Converts frequencies Bark to Hertz (Hz)

Parameters: z –
Returns

frontend.features.compute_delta(features, win=3, method='filter', filt=array([0.25, 0.5, 0.25, 0.0, - 0.25, - 0.5, - 0.25]))[source]¶

features is a 2D-ndarray each row of features is a a frame

Parameters

features – the feature frames to compute the delta coefficients
win – parameter that set the length of the computation window. The size of the window is (win x 2) + 1
method – method used to compute the delta coefficients can be diff or filter
filt – definition of the filter to use in “filter” mode, default one is similar to SPRO4: filt=numpy.array([.2, .1, 0, -.1, -.2])

Returns

the delta coefficients computed on the original features.

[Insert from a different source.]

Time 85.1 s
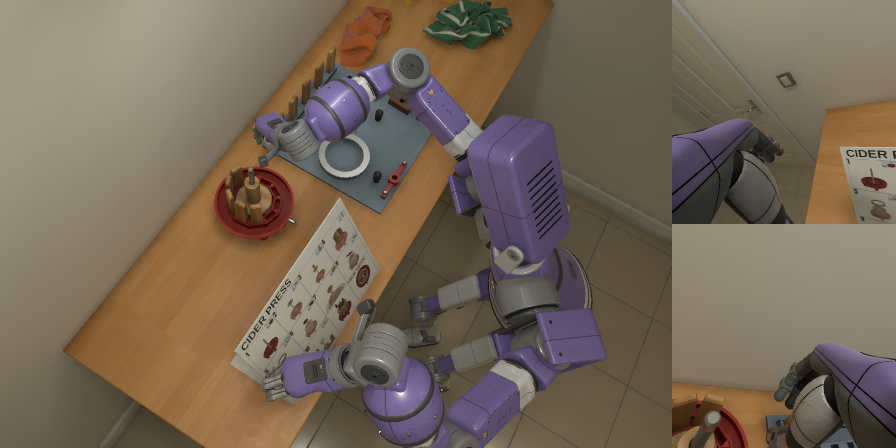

frontend.features.dct_basis(nbasis, length)[source]¶

Parameters

nbasis – number of CT coefficients to keep
length – length of the matrix to process

Returns

a basis of DCT coefficients

frontend.features.dolpc(x, model_order=8)[source]¶

compute autoregressive model from spectral magnitude samples

Parameters

x –
model_order –

Returns

frontend.features.fft2barkmx(n_fft, fs, nfilts=0, width=1.0, minfreq=0.0, maxfreq=8000)[source]¶

Generate a matrix of weights to combine FFT bins into Bark bins. n_fft defines the source FFT size at sampling rate fs. Optional nfilts specifies the number of output bands required (else one per bark), and width is the constant width of each band in Bark (default 1). While wts has n_fft columns, the second half are all zero. Hence, Bark spectrum is fft2barkmx(n_fft,fs) * abs(fft(xincols, n_fft)); 2004-09-05 dpwe@ee.columbia.edu based on rastamat/audspec.m

Parameters

n_fft – the source FFT size at sampling rate fs
fs – sampling rate
nfilts – number of output bands required
width – constant width of each band in Bark (default 1)
minfreq –
maxfreq –

Returns

a matrix of weights to combine FFT bins into Bark bins

frontend.features.fft2melmx(n_fft, fs=8000, nfilts=0, width=1.0, minfreq=0, maxfreq=4000, htkmel=False, constamp=False)[source]¶

Generate a matrix of weights to combine FFT bins into Mel bins. n_fft defines the source FFT size at sampling rate fs. Optional nfilts specifies the number of output bands required (else one per “mel/width”), and width is the constant width of each band relative to standard Mel (default 1). While wts has n_fft columns, the second half are all zero. Hence, Mel spectrum is fft2melmx(n_fft,fs)*abs(fft(xincols,n_fft)); minfreq is the frequency (in Hz) of the lowest band edge; default is 0, but 133.33 is a common standard (to skip LF). maxfreq is frequency in Hz of upper edge; default fs/2. You can exactly duplicate the mel matrix in Slaney’s mfcc.m as fft2melmx(512, 8000, 40, 1, 133.33, 6855.5, 0); htkmel=1 means use HTK’s version of the mel curve, not Slaney’s. constamp=1 means make integration windows peak at 1, not sum to 1. frqs returns bin center frqs.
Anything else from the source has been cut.